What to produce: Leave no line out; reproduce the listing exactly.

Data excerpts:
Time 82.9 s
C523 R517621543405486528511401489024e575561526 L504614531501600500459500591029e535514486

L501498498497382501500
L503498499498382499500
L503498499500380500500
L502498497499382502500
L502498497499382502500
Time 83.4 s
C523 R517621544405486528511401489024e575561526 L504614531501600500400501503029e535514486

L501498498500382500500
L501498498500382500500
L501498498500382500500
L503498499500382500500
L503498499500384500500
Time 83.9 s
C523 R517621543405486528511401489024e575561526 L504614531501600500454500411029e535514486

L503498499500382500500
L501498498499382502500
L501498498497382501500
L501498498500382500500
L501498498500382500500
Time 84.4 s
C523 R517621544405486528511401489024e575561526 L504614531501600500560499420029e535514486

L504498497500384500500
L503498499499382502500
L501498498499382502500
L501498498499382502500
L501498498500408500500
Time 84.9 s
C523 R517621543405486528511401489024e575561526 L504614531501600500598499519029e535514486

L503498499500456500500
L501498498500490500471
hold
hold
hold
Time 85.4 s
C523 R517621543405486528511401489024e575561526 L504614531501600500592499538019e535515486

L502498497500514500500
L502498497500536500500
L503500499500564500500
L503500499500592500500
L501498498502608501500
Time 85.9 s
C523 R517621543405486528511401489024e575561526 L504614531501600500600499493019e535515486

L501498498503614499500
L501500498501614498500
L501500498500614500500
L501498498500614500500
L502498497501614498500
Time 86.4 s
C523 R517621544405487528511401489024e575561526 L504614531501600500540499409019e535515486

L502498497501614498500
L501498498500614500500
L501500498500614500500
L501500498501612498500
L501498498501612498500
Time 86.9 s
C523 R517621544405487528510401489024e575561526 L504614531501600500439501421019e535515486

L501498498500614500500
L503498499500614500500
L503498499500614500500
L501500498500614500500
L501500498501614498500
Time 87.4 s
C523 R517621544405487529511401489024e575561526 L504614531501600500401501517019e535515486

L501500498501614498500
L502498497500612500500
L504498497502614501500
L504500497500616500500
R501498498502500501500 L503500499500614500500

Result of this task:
Time 82.9 s
C523 R517621543405486528511401489024e575561526 L504614531501600500459500591029e535514486

L501498498497382501500
L503498499498382499500
L503498499500380500500
L502498497499382502500
L502498497499382502500
Time 83.4 s
C523 R517621544405486528511401489024e575561526 L504614531501600500400501503029e535514486

L501498498500382500500
L501498498500382500500
L501498498500382500500
L503498499500382500500
L503498499500384500500
Time 83.9 s
C523 R517621543405486528511401489024e575561526 L504614531501600500454500411029e535514486

L503498499500382500500
L501498498499382502500
L501498498497382501500
L501498498500382500500
L501498498500382500500
Time 84.4 s
C523 R517621544405486528511401489024e575561526 L504614531501600500560499420029e535514486

L504498497500384500500
L503498499499382502500
L501498498499382502500
L501498498499382502500
L501498498500408500500
Time 84.9 s
C523 R517621543405486528511401489024e575561526 L504614531501600500598499519029e535514486

L503498499500456500500
L501498498500490500471
hold
hold
hold
Time 85.4 s
C523 R517621543405486528511401489024e575561526 L504614531501600500592499538019e535515486

L502498497500514500500
L502498497500536500500
L503500499500564500500
L503500499500592500500
L501498498502608501500
Time 85.9 s
C523 R517621543405486528511401489024e575561526 L504614531501600500600499493019e535515486

L501498498503614499500
L501500498501614498500
L501500498500614500500
L501498498500614500500
L502498497501614498500
Time 86.4 s
C523 R517621544405487528511401489024e575561526 L504614531501600500540499409019e535515486

L502498497501614498500
L501498498500614500500
L501500498500614500500
L501500498501612498500
L501498498501612498500
Time 86.9 s
C523 R517621544405487528510401489024e575561526 L504614531501600500439501421019e535515486

L501498498500614500500
L503498499500614500500
L503498499500614500500
L501500498500614500500
L501500498501614498500
Time 87.4 s
C523 R517621544405487529511401489024e575561526 L504614531501600500401501517019e535515486

L501500498501614498500
L502498497500612500500
L504498497502614501500
L504500497500616500500
R501498498502500501500 L503500499500614500500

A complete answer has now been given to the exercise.